I watched him for several minutes, but I didn’t want to disturb him, so I left fairly soon. I went to the library at Aventura and read some papers and magazines; Scott Sommer’s Lifetime got a great review in Publishers Weekly.

After lunch at a Jewish restaurant, I dropped in to tell Grandma Sylvia that all was well; she was eating lunch when I arrived.

Back home, the mail was waiting for me. First of all, there was the new Coda, always a treat. I submitted to a couple of magazines listed in Coda, including the Brooklyn College Literary Review, edited by Matthew Paris out of the Alumni Association.

Dorothy Wolfberg at the School of Visual Arts said she’d write me a letter of recommendation; I told her to send it to the AWP Placement Service.

I got rejected from the Millay Colony: that means I should be getting word from MacDowell and Yaddo shortly. (I’m glad the acceptance from VCCA came first.)

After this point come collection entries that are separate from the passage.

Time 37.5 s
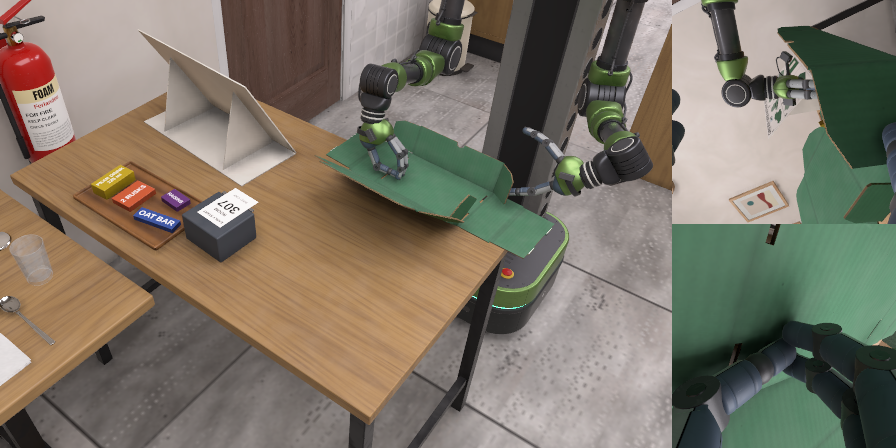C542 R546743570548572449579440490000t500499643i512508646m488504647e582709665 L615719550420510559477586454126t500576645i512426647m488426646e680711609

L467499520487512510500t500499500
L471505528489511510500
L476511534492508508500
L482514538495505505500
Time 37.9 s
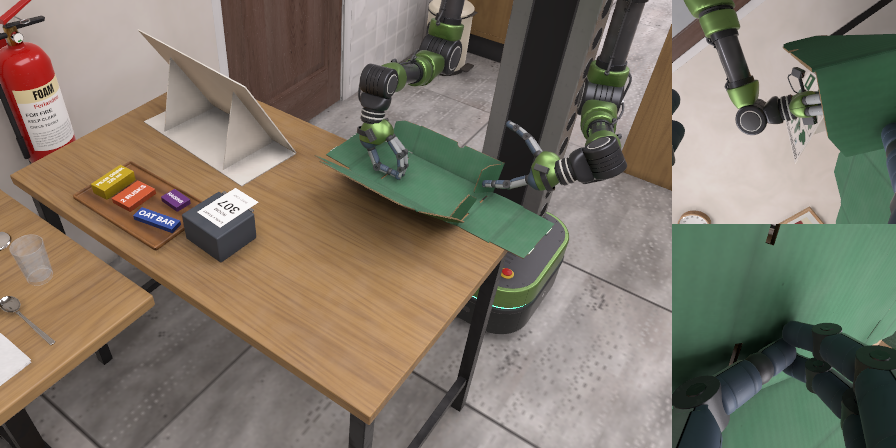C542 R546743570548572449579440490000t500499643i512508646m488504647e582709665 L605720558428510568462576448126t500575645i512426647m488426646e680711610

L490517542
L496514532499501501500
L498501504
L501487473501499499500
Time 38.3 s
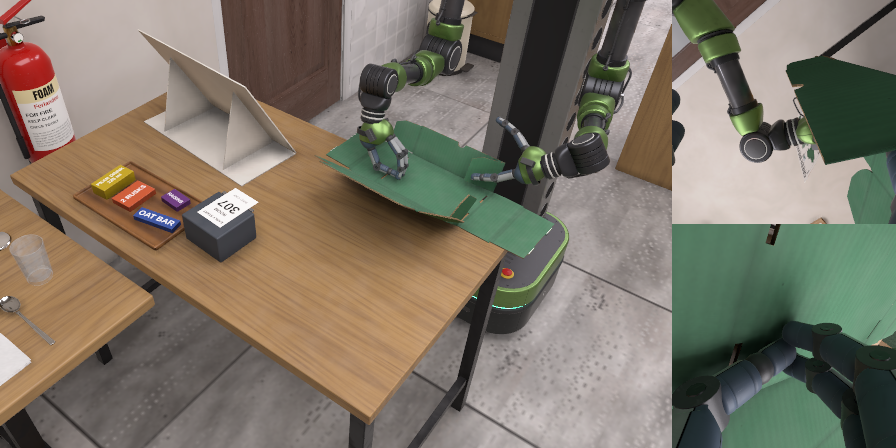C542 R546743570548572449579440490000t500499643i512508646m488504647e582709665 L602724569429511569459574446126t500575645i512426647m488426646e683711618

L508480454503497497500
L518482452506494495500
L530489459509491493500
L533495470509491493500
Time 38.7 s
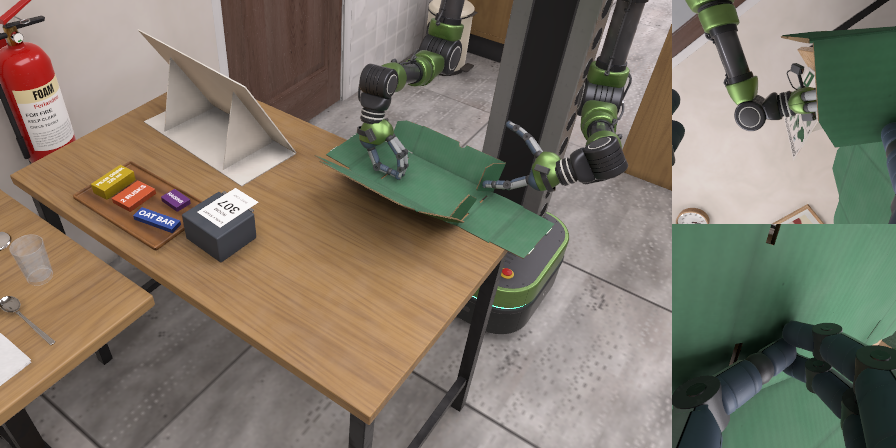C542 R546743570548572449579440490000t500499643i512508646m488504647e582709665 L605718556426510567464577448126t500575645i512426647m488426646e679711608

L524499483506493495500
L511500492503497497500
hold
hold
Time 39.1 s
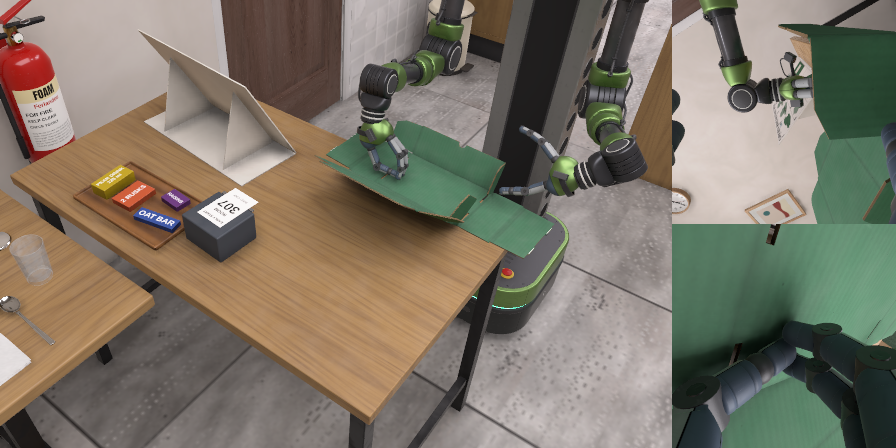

Virginia Intermont College in Bristol is interested in me – but the job is mostly freshman comp and doesn’t pay much. Unfortunately, that’s the kind of full-time job I’ll probably end up with: one that I’m overqualified for.

And the last piece of mail was a coupon for a free meal at Lum’s for complaining about the service in their Davie restaurant.

I exercised and worked most of the afternoon, then went out to Gaetano’s pizzeria for dinner.

Grandpa Herb had a barium enema, but his condition hasn’t been diagnosed yet. Dad is busy with the menswear show at the Coliseum in New York, but tomorrow is the final day.

Well, the Oscars are on and I seem to be stuck for anything else to say for now.